From: "Ananyev, Konstantin" <konstantin.ananyev@intel.com>
To: Luc Pelletier <lucp.at.work@gmail.com>,
"Richardson, Bruce" <bruce.richardson@intel.com>
Cc: "dev@dpdk.org" <dev@dpdk.org>,
"Li, Xiaoyun" <xiaoyun.li@intel.com>,
"stable@dpdk.org" <stable@dpdk.org>
Subject: RE: [PATCH v5] eal: fix unaligned loads/stores in rte_memcpy_generic
Date: Fri, 4 Feb 2022 17:16:39 +0000 [thread overview]
Message-ID: <DM6PR11MB44913826A818C4AAF6831B749A299@DM6PR11MB4491.namprd11.prod.outlook.com> (raw)
In-Reply-To: <20220117153711.32829-1-lucp.at.work@gmail.com>
> Calls to rte_memcpy_generic could result in unaligned loads/stores for
> 1 < n < 16. This is undefined behavior according to the C standard,
> and it gets flagged by the clang undefined behavior sanitizer.
>
> rte_memcpy_generic is called with unaligned src and dst addresses.
> When 1 < n < 16, the code would cast both src and dst to a qword,
> dword or word pointer, without verifying the alignment of src/dst.
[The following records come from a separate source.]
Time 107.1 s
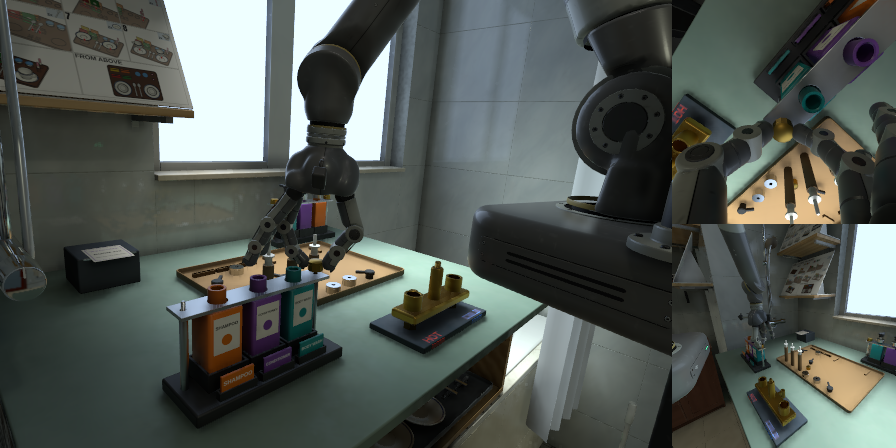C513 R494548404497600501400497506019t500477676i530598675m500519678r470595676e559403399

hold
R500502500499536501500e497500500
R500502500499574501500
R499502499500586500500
The
> code was changed to use a packed structure to perform the unaligned
> load/store operations. This results in unaligned load/store operations
> to be C standards-compliant.
Still not sure we need to fix that:
This is x86 specific code-path, and as I remember on x86 there are no
penalties for unaligned access to 2/4/8 byte values.
Though I like introduction of rte_mov15_or_less() function -t helps
with code dedup.
>
> Fixes: d35cc1fe6a7a ("eal/x86: revert select optimized memcpy at run-time")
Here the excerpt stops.